Летний сад рассказал своей Зимней канавке-невесте
о прекрасной любви… по-прошествии тысячи лет.
Зазвонили трамваи, с ночными собаками споря,
кони вздыбились, им не впервой отбиваться от рук.
Зашептал Эрмитаж, строкам слышимым истово вторя,
зазвучал над садами высокий таинственный звук.
II
Бриз балтийский его, не сумев заглушить, увеличил…
до небесных высот вознеся, чтобы слышали все.
Поэтический сон Петербург воспевал и величил,
над землею по взлетной стараясь взлететь полосе.
Не взлетел, опоздал… Амальгама зеркальных каналов
удержала в себе отражения будущих встреч.
Завязалась игра между ритмами строгих порталов
и катренов стихов, предназначенных время стеречь.
Заигрались поэзией мытые ливнями плиты
мостовых, в перекрестках меняющих векторы снов.
Парапетов и набережных молодые граниты
Приумолкли и ждут… свежих, метко расставленных слов.
III
Вдохновения линия пересеклась с перспективой
не уставшего Невского всех выводить на простор
главной площади города, необъяснимо красивой,
разрешающей давний — барокко и классики — спор.
Разлетелись огромною стаей поэзии ленты
голубей… На карнизах присели, вдали от земли.
Поэтический сон, из реальности выбрав моменты
Петербург с невозможным смешал… и растаял вдали.
Чтобы где-то соткаться из нитей смещенных событий,
побывав от земли на седьмом временном этаже…
Петербург не родился бы без отвлеченных наитий.
Вот родился… и вырос, и молча стареет уже.
IV
Он как опытный мэтр зарифмует дожди с облаками,
если нужно добавит в строку ассонансной воды.
Он на стрелке Васильевского, обращенными к небу руками
оставляет Ростральных колонн световые следы.
Здесь кривая подковы, спасающей воду от суши
спит и видит во сне наводнений подводную суть.
Два гранитных мяча, сохранив обреченные души,
покорили Неву, чтобы вдруг на волне не уснуть.

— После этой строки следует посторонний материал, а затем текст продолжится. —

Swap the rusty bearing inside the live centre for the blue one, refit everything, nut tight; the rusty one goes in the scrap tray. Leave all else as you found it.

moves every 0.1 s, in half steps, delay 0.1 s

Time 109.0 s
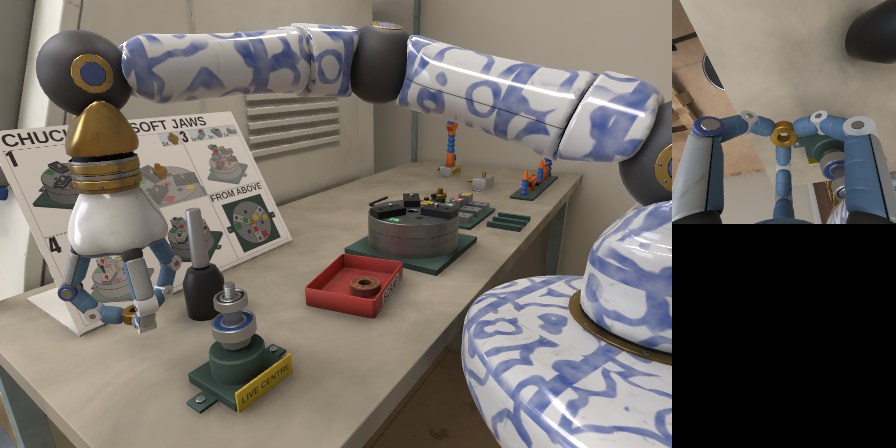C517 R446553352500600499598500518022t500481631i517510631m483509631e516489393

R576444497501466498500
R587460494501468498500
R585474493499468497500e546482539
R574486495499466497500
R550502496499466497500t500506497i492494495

Поэтический сон, пробежав полукругом газона,
словно хрупкая девушка утром в спортивном трико,
подвязал на трезубец Нептуна, у Биржи фронтона
ожидания вечной любви, унесенные сном далеко.
V
Он пришел проводить угловатые льдины в века,
ледоход на Неве — календарного пика примета.
Под мостом исчезали прохладного дня облака,
Петербург открывался и ждал не прохладного лета.
Стометровый собор, опрокинутый вниз головой
под фасады Английской, смущенные дерзостью века,
заглянул… покачал на волне золотою главой
и уснул среди дня, позабыв про дела человека.
Проносились машины, художества силясь разъять,
под Минервой на куполе грелась в искусстве весна.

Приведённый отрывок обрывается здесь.